While the three women were chatting over lunch, Alex showed up at the church, slightly out of breath.
Catching sight of Lois, he walked quickly over to the table. "Lois, I was about to phone you. I've just seen the two guys that Sarah was talking about."
"Where? Let's go, Alex. We've got to follow them."
"Where's your partner?" Alex sounded doubtful. "I'd feel better if he were here too."
"He's, ah, on another story." The truth was that Clark had picked up a news bulletin about a major storm in the North Sea that was threatening to wipe out the oil platforms there, endangering the lives of the workers who lived on them. "He'll be here later, if he gets time. Sarah can let Henderson know where we've gone," Lois said as she and Alex rushed out of the church. Of course, since neither of them had left any specific information about their destination, this would be difficult. Lois Lane, on the trail of a big story, was not always logical about details.
"I saw these guys getting out of a van a couple of blocks from here. I went over to get a closer look, and I spotted the snake tattoo on one guy's hand." Alex was excited and he rushed his words. "I figured I'd better call you and the shelter was just around the corner."
They jogged the two blocks to where Alex had seen the men and spotted them turning into a side street not far from the squats. "O.K., Alex, let's take it easy here." They slowed down, keeping far enough back so they wouldn't be noticed, but close enough to see their quarry stop in the middle of the sidewalk up ahead. Lois pulled Alex into the doorway of a boarded up store on their right.
The two men halted in front of an iron grate in the sidewalk and then looked up and down the deserted street.
Seeing no one, the taller of the two men pried the grate open and they both lowered themselves into it, disappearing from sight.
"Alex, I'm going down there. You go back to the shelter and tell Henderson when he gets there," Lois whispered as she peered around the store's doorframe.
"You can't do that." Alex's voice had risen a decibel. "I'm coming with you."
"It's O.K., Alex, I've done this before. I'll be careful. What I need you to do is tell Henderson." She looked at him as she spoke, her voice confident, willing him to go.
Alex hesitated and then made up his mind. Briefly, he touched her shoulder. "All right, but I'm back here as soon as I'm done." Turning, he ran back in the direction from which they'd come, his long legs stretching like an ostrich in flight.
Lois pried the grate away from its metal frame and climbed down the iron ladder attached to the side of the shaft which led below the street surface. Jumping down the last two feet, she landed on the dirt floor of a small cave-like area with tunnels going off in two directions. Great, she thought. Which way? Then she noticed the damp earth scuffed in the tunnel to her left and proceeded down it, careful to keep to the wall in case she should be close to her quarry.
After several interminable minutes treading cautiously in the dark, Lois finally heard their voices up ahead although she could not make out what they were saying. Clark, you have it too easy, she told her absent partner. It was difficult walking in the dark and so she kept her right hand on the damp tunnel wall to help her sense where she was going. She wondered if there were rats down here. There were.

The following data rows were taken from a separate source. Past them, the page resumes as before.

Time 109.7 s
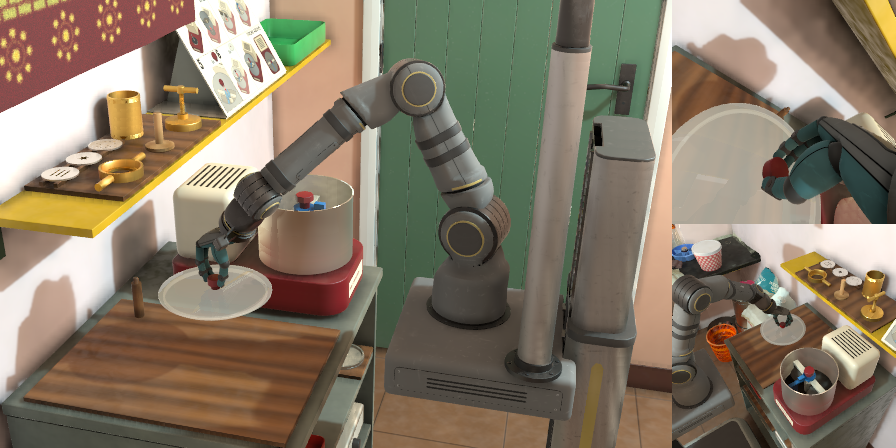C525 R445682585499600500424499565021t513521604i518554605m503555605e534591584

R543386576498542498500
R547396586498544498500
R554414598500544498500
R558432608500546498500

Suddenly, she could hear clearly what the two men were saying. They had come to a halt and Lois could see the perimeter of a small circle of light cast by a flashlight against the dark ground.
"This will do. I figure we're under the squats here. This'll clear everyone outta there for awhile. Hand me the box."
Slight sounds of movement but no talk. Lois wished she could see what they were doing. Then the voice again. "O.K., the timer's set."
"How long we got to get outta here?"
"More than enough time. This'll blow at rush hour, make a greater impression then. No more problem down here for the boss and we get our bonus."
"Yeah. His man'll contact us at the airport as soon as the six o'clock news broadcasts the explosion. He gives us the cash and we're on the next flight to the beach."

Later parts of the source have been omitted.